La terapia física y la rehabilitación vascular contribuyen al bienestar del paciente.
Beneficios:
MEJORA EL FLUJO SANGUÍNEO A través de ejercicios específicos y la terapia física procuramos ayudar a mejorar la circulación sanguínea especialmente en áreas afectadas por enfermedades vasculares. Esto es crucial en pacientes con enfermedad arterial periférica y otras afecciones vasculares.
GESTIÓN DEL DOLOR Por medio de la terapia física se puede aliviar el dolor y la incomodidad asociados a enfermedades vasculares. Esto incluye el manejo de claudicación intermitente que es un síntoma común de la enfermedad arterial periférica.
PREVENCIÓN Y TRATAMIENTO DE ÚLCERAS En el caso de pacientes con insuficiencia venosa crónica o diabetes, la terapia física puede desempeñar un papel importante en la prevención y tratamiento de úlceras en piernas y pies.
EJERCICIOS Y ACTIVIDAD FÍSICA Nuestro programa de rehabilitación vascular incluye un régimen de ejercicios diseñados para fortalecer los músculos, mejorar la resistencia y promover la salud general.
EDUCACIÓN Y AUTOCUIDADO Un aspecto vital de la rehabilitación vascular es educar al paciente sobre cómo manejar su condición. Esto incluye enseñarle técnicas de autocuidado como tratamiento y cuidado de la piel y los pies así como también proporcionamos orientación sobre modificaciones en hábitos y estilo de vida.
APOYO EN LA ADAPTACIÓN AL ESTILO DE VIDA La terapia física y rehabilitación vascular ayudan al paciente a adaptarse a los cambios necesarios para manejar su enfermedad.
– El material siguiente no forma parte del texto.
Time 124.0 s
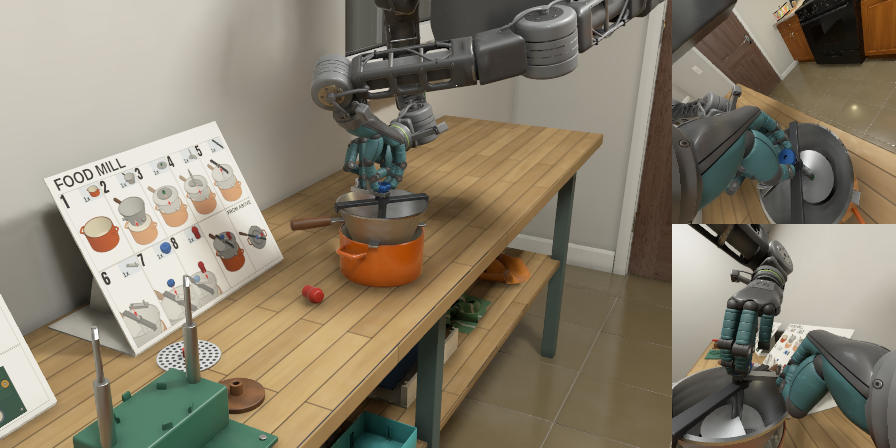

Esto incluye nuestro asesoramiento sobre nutrición, control de peso y abandono del tabaquismo.
MEJORA DE LA FUNCIONALIDAD Y MOVILIDAD Al mejorar la fuerza y la resistencia muscular, los pacientes pueden experimentar un aumento en su capacidad para realizar actividades diarias, lo que mejora su calidad de vida.
ESTRATEGIAS PERSONALIZADAS Nuestras terapias son personalizadas para así abordar las necesidades específicas de cada paciente, consideramos su condición de salud, nivel de actividad y metas personales.
La combinación de terapia física y rehabilitación vascular es escencial para el tratamiento efectivo de pacientes con enfermedades vasculares, la cual no solo mejora la salud física y la circulación, si no que también aborda aspectos psicológicos, educativos y de estilo de vida proporcionando un enfoque holístico y personalizado que mejorará considerablemente la calidad de vida del paciente.